BNP Paribas launches two sustainability ETFs

Apr 23rd, 2018 | By | Category: Equities

BNP Paribas has launched two new ETFs providing exposure to European and Japanese equities with strong environmental, social, and corporate governance (ESG) characteristics. The new funds, which select constituents based on data from MSCI ESG Research are available to trade on Xetra and Börse Frankfurt.

BNP Paribas launches two equity SRI ETFs

BNP Paribas launches two ESG ETFs.

The BNP Paribas Easy MSCI Europe SRI UCITS ETF (ZSRI GR) tracks the MSCI Europe SRI IndexThe index is constructed by applying a combination of values-based exclusions and a ‘best-in-class’ selection process to companies that make up the MSCI Europe Index.

The parent MSCI Europe Index covers large- and mid-cap stocks across 15 developed market countries in Europe: Austria, Belgium, Denmark, Finland, France, Germany, Ireland, Italy, Netherlands, Norway, Portugal, Spain, Sweden, Switzerland and the United Kingdom.

The SRI index is designed for investors seeking a diversified socially responsible investment (SRI) benchmark.

First, companies involved in nuclear power, tobacco, alcohol, gambling, military weapons, civilian firearms, GMOs and adult entertainment are excluded from the parent index.

MSCI’s best‐in‐class selection process is applied to the remaining eligible securities in the selection universe. This involves evaluating the remaining constituents according to MSCI’s ESG Intangible Value Assessment, which identifies companies that have demonstrated an ability to manage the ESG risks and opportunities relevant to the sector the firm operates within.
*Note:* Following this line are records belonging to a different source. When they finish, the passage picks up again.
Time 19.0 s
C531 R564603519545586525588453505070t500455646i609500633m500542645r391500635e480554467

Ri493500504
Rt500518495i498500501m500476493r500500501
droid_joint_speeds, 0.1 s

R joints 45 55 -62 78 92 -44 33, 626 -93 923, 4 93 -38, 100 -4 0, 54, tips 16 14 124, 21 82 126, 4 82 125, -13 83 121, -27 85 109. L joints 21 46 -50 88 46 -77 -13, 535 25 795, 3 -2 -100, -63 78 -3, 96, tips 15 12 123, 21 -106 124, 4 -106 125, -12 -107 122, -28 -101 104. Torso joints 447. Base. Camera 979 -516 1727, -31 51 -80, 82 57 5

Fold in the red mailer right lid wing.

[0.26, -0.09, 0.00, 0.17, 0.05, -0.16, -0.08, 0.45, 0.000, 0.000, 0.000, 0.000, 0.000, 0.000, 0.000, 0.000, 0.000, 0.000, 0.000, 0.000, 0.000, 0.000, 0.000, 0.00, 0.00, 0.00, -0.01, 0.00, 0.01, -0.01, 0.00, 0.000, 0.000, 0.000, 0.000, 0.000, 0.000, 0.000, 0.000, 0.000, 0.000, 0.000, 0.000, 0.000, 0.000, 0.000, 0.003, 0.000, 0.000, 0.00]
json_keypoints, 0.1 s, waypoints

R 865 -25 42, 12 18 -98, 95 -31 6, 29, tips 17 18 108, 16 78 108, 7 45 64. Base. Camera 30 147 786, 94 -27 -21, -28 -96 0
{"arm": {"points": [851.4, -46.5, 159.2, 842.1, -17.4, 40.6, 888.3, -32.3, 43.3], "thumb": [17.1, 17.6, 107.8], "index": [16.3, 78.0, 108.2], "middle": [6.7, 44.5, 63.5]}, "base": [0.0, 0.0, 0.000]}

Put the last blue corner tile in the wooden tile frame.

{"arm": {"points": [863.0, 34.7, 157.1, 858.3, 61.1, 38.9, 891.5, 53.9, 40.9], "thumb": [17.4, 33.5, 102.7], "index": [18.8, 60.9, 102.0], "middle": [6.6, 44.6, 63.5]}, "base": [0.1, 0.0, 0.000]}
The MSCI SRI indices target sector and region weights consistent with those of their parent indices so as to limit the systematic risk introduced by the ESG selection process. The methodology aims to include the securities of companies with the highest ESG ratings making up 25% of the market capitalization in each sector and region of the parent index.

The index is float-adjusted market capitalisation weighted and has 118 constituents. The largest country exposures are France (22.2%), the UK (18.3%), Germany (14.8%), Switzerland (10.6%) and the Netherlands (9.6%). The largest sector exposures are financials (19.2%), consumer staples (14.2%), healthcare (13.6%), industrials (11.8%), and consumer discretionary (9.2%).

The fund has a total expense ratio (TER) of 30bps.

The second fund launched by BNP Paribas is the BNP Paribas Easy MSCI Japan SRI UCITS ETF (JSRI GR) which tracks the MSCI Japan SRI Index. The index follows a similar process as the above index while utilizing constraints to ensure it does not differ significantly from the parent MSCI Japan Index.

There are just 65 holdings in the MSCI Japan SRI Index, compared with 321 in its parent index. Consumer discretionary is the largest sector at 23.8%, followed by industrials (17.4%), information technology (13.6%), materials (9.4%) and telecommunications (9.4%).

The fund has a TER of 30bps.

In November 2017, BNP Paribas launched the BNP Paribas Easy MSCI KLD 400 US SRI UCITS ETF (EKUS FP) and the BNP Paribas Easy MSCI Emerging Markets SRI ETF (EISR FP). The funds apply the same MSCI SRI-screening methodology to the US and emerging markets equity universes. EKUS has a TER of 0.30bps while EISR costs 45bps.